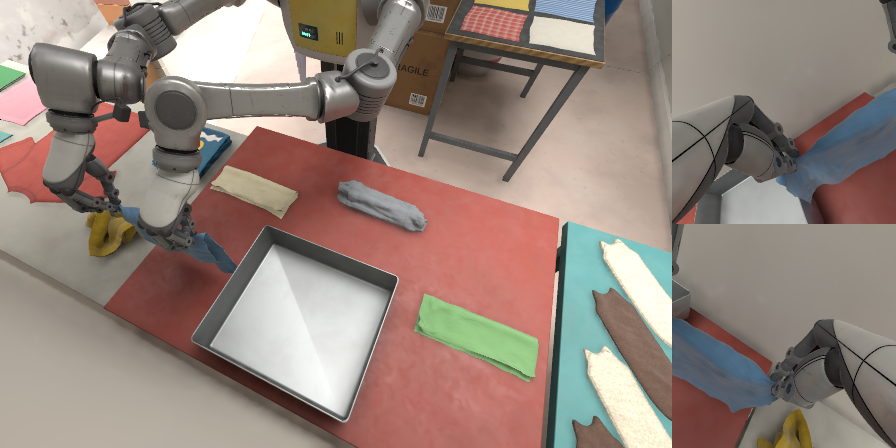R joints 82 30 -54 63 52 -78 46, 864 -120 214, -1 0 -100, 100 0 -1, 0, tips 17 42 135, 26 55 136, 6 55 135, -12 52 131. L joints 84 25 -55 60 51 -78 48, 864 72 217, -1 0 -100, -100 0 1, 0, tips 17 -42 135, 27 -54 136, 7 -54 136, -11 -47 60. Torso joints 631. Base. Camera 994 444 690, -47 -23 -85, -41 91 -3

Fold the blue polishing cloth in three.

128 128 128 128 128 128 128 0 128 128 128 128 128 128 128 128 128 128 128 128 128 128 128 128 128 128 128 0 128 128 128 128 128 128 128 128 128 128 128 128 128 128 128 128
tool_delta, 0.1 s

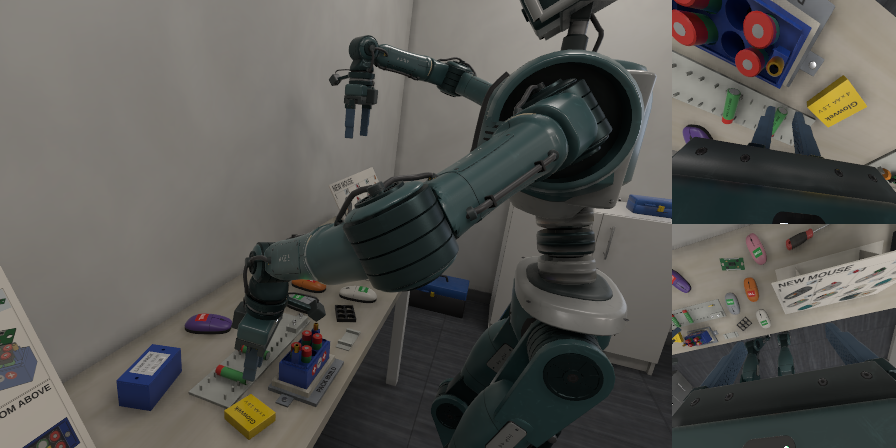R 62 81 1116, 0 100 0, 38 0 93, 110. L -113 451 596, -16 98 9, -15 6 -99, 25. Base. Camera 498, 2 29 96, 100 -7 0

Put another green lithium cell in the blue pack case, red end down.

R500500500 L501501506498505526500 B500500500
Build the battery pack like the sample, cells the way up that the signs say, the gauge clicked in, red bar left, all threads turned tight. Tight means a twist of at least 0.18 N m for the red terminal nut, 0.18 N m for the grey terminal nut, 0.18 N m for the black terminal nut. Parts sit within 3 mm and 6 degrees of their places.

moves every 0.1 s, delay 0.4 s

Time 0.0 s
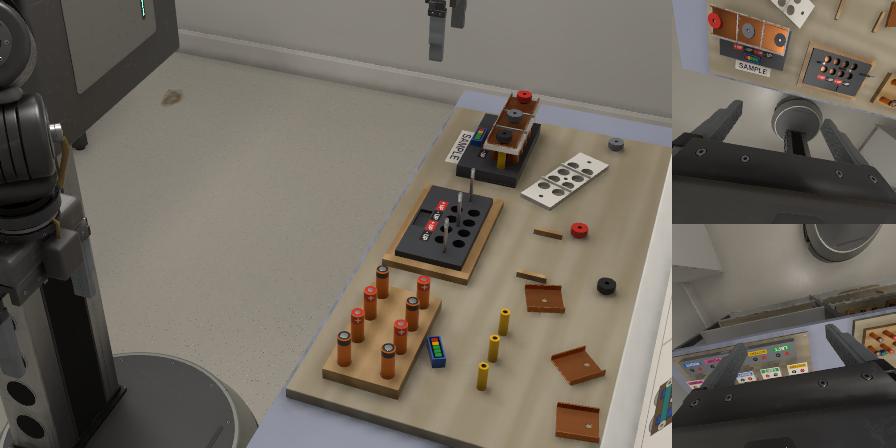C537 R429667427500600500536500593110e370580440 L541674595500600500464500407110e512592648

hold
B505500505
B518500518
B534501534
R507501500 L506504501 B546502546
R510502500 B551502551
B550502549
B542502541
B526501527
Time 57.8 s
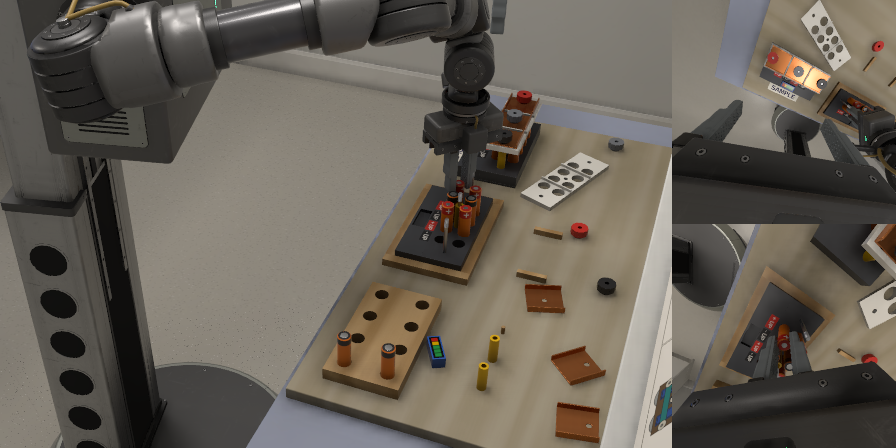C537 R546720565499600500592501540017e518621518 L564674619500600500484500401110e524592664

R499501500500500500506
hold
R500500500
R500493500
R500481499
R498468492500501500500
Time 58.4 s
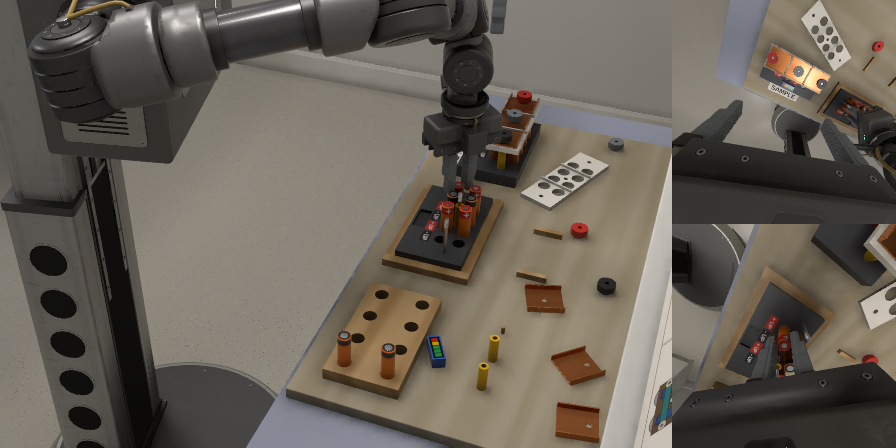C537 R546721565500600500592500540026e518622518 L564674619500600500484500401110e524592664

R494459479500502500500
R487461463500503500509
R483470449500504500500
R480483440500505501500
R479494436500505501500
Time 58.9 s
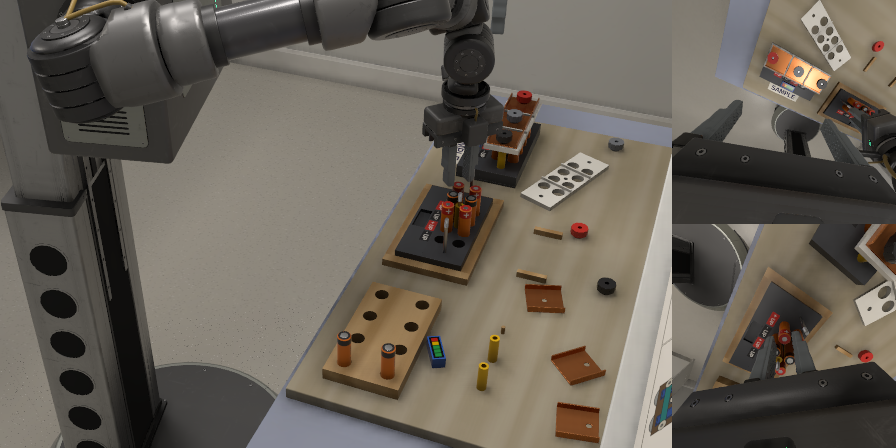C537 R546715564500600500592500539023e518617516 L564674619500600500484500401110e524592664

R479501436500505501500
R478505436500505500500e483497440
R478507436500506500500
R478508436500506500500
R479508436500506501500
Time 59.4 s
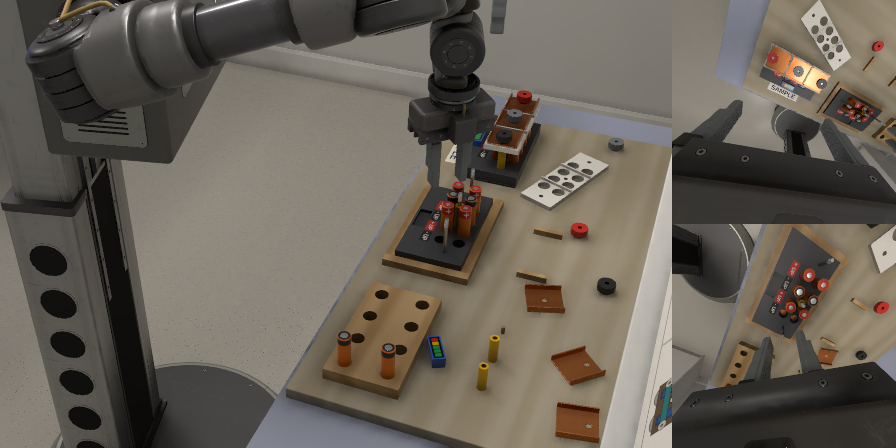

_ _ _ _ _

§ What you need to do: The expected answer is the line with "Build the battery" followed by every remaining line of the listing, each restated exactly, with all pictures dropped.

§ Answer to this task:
Build the battery pack like the sample, cells the way up that the signs say, the gauge clicked in, red bar left, all threads turned tight. Tight means a twist of at least 0.18 N m for the red terminal nut, 0.18 N m for the grey terminal nut, 0.18 N m for the black terminal nut. Parts sit within 3 mm and 6 degrees of their places.

moves every 0.1 s, delay 0.4 s

Time 0.0 s
C537 R429667427500600500536500593110e370580440 L541674595500600500464500407110e512592648

hold
B505500505
B518500518
B534501534
R507501500 L506504501 B546502546
R510502500 B551502551
B550502549
B542502541
B526501527
Time 57.8 s
C537 R546720565499600500592501540017e518621518 L564674619500600500484500401110e524592664

R499501500500500500506
hold
R500500500
R500493500
R500481499
R498468492500501500500
Time 58.4 s
C537 R546721565500600500592500540026e518622518 L564674619500600500484500401110e524592664

R494459479500502500500
R487461463500503500509
R483470449500504500500
R480483440500505501500
R479494436500505501500
Time 58.9 s
C537 R546715564500600500592500539023e518617516 L564674619500600500484500401110e524592664

R479501436500505501500
R478505436500505500500e483497440
R478507436500506500500
R478508436500506500500
R479508436500506501500
Time 59.4 s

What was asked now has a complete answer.